No one could blame the hip-hop prodigy for being impatient. The movie turns his hunger into humor, as Williams hustles his way into record labels and A&R reps’ offices. It’s fun to see Jay-Z, Gwen Stefani and Justin Timberlake in Lego form, as Neville dynamically recaps the Neptunes’ contributions to pop music. Represented as bouncing blocks of color, Williams’ beats are hot commodities, launching more than a dozen Billboard Top 10 tracks for artists looking for a funky original sound. Appearing in a cloud of virtual marijuana smoke, Snoop Dogg describes how Pharrell “saw the fun in me” with “Drop It Like It’s Hot,” delivering the rapper’s first No. 1 hit.

So where’s the conflict? Williams’ solo career took longer to catch on than supporters expected — something the artist blames on arrogance, although immaturity seems to be the main obstacle to a kid who, according to Jay-Z, had “not a drop of street” in him. “You couldn’t tell me life wasn’t amazing,” Williams says, looking back on an upbringing others might consider disadvantaged.
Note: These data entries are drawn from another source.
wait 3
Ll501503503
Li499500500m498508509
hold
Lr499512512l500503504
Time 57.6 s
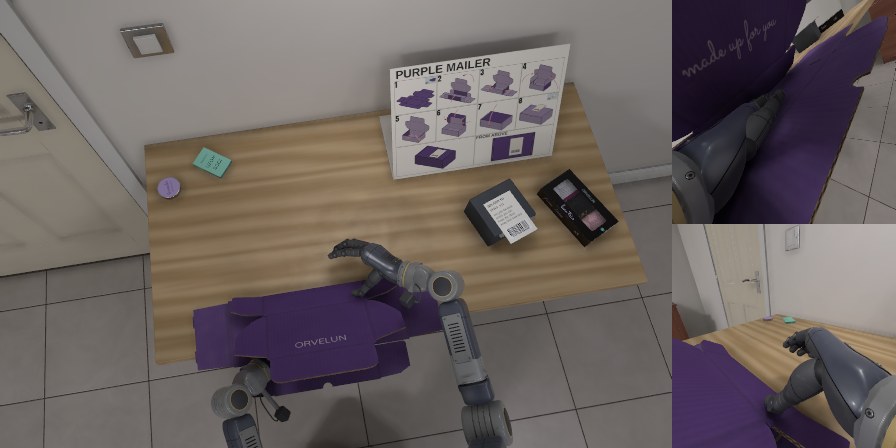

Today, as a husband and father, Williams has such an appreciative “everything is awesome” attitude, it’s hard to take the career setbacks as anything more than speedbumps.

Paradoxically, the Lego approach gives the film a far more imaginative visual range than traditional documentaries, even as it robs us of the thing we most want to see: human faces. Compared to Lego’s ultra-basic early stud-and-tube days, there are now custom pieces for nearly every purpose, from a scale-model Eiffel Tower to a random mention of E.T. And yet, those little yellow plastic heads and hands are much too limited to represent real people. The movie can only go so far in correcting that, supplying shades and facial expressions absent from the actual toy line.

While infinitely more difficult to produce, the Lego strategy can feel like a cheat at times — an indulgence that underscores the vanity aspet of the project. As producer and subject, Williams wants to be seen this way. Granted, the magic-hour-all-the-time “footage” looks terrific, and there’s meta amusement to be gleaned from all the CG-Lego substitutes the crew found for real-world people and props. Still, “Piece by Piece” looks entirely too slick to be seen as anything deeper than a spectacular branding exercise.

Williams clearly sensed the unique way that animation can amplify certain emotions, illustrating abstract ideas with pop-art visuals. He first dabbled in the medium with “Despicable Me,” for which he wrote the music. Now, in what amounts to the ultimate Lego trip, he sees both toons and the versatile building-block toys as a metaphor for infinite creativity.